Oleh karena itu bila orang kuat menanggung semua pengalaman dan dapat mencukupi
apa yang diperlukannya maka tumbuhlah rasa kaya.
Tiap kali merasa malu, asal saja meringis
sudah cukup. Artinya orang tidak kehabisan rasa meringis bila mendapat malu dan
tidak kekurangan rintihan bila menderita sakit. Dan menjelang saat kematian,
asal saja berdiam diri sudah cukup. Pada pokoknya yang diinginkan adalah rasa
senang dan rasa senang ini pasti tercapai.

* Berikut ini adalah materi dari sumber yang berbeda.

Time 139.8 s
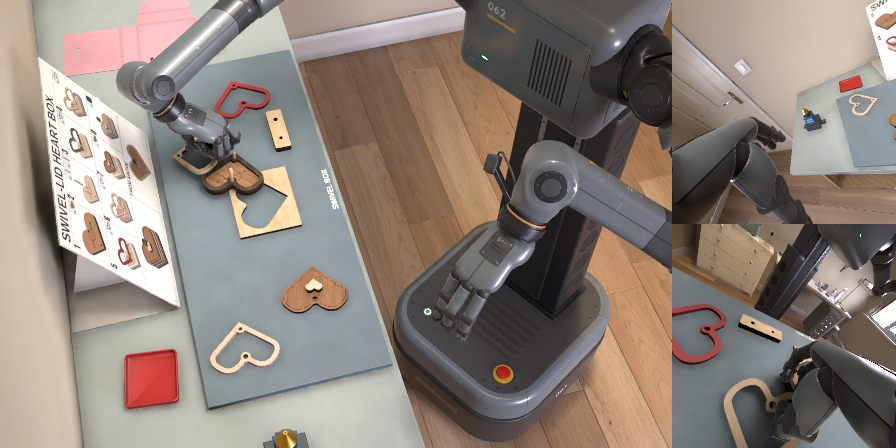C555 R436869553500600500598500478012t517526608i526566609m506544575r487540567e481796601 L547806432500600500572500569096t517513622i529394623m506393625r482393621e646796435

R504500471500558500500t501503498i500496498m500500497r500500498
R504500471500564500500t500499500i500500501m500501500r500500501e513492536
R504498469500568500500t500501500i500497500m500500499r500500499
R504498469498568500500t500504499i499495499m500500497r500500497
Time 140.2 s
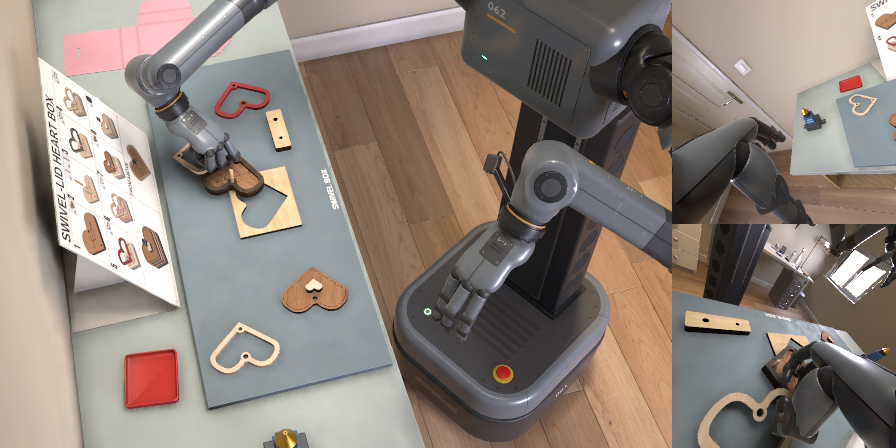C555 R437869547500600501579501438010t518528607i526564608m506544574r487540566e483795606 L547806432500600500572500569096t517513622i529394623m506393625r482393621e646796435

Di mana saja, kapan saja, bagaimana
saja, arang mesti mengalami senang. Misalnya orang menderita susah karena
terbakar habis rumahnya. Bila ia menemukan sebuah celananya saja yang tidak
turut terbakar, ia tetap bisa merasa senang. "Wah, untunglah celanaku
tidak terbakar." Misalnya orang menderita susah karena terlindas mobil
kakinya hingga putus. Pada waktu sadar dari pingsannya ia pun masih dapat
merasa senang. "Wah, untunglah kepalaku tidak terlindas sekalian."
Bila kepalanya pun kelindas hingga mati, masih ia bisa senang, "Wah,
untunglah isteriku tidak ikut terlindas." Apabila orang mengerti bahwa
semua peristiwa-peristiwa itu tidak ada yang mengkhawatirkan dan tidak ada pula
yang sangat menarik hati, maka teranglah pandangannya, serta bebaslah ia dari
barang-barang di atas bumi dan di kolong langit ini. Karena ia mengerti bahwa
barang-barang di atas bumi di kolong langit itu tidak dapat menyebabkan orang
bahagia atau celaka. Juga tidak dapat menyebabkan orang senang atau susah.

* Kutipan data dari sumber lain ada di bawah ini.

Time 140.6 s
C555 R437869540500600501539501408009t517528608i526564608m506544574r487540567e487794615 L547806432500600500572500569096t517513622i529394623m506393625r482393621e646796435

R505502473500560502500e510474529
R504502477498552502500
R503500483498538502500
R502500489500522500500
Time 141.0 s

Karena pada hakekatnya, yang menyebabkan senang itu ialah keinginannya
tercapai, dan yang menyebabkan susah itu ialah keinginannya tidak tercapai.

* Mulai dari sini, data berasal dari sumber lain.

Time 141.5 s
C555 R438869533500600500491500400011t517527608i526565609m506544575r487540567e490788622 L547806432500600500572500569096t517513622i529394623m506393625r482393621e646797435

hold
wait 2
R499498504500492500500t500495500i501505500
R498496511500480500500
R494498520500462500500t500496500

Tetapi bukanlah barang-barang yang diinginkannya. Misalnya bila hujan dianggap
menyenangkan, maka tiap kali turun hujan orang mesti senang. Tetapi
kenyataannya tidak demikian. Bagi orang yang sedang menyelenggarakan
pertunjukan ketoprak (sandiwara jawa), bila hujan turun maka ia merasa susah.
Kebalikannya, bila hujan dianggap menyusahkan, tiap kali hujan turun orang
mesti merasa susah. Kenyataannya pun tidak demikian. Bagi petani yang sedang
menanam padi, bila hujan turun maka ia merasa senang. Contoh lain yang lebih
gamblang dan terang. Bila orang bersuami/isteri yang mempunyai anak dianggap
senang, maka setiap orang yang bersuami/isteri dan beranak tentu tetap senang
saja. Padahal yang sesungguhnya tidak demikian.
Bila sedang bercekcok dengan
suami/isterinya, dan anak-anaknya rewel, orang pasti merasa susah.
Kebalikannya, jika bersuami/isteri dan beranak itu dianggap susah, maka setiap
orang yang bersuami/isteri dan beranak tentu tetap susah saja. Padahal
sesungguhnya tidak demikian. Bila sedang bercumbu-mesra dengan suami/isteri dan
menimang-nimang anaknya, pasti orang merasa senang. Jadi jelaslah bahwa
barang-barang itu tidak menyebabkan orang senang atau susah. Oleh karena itu,
di atas bumi dan di kolong langit ini tidak ada barang-barang yang pantas
dicari, ditolaknya atau dihindari secara mati-matian.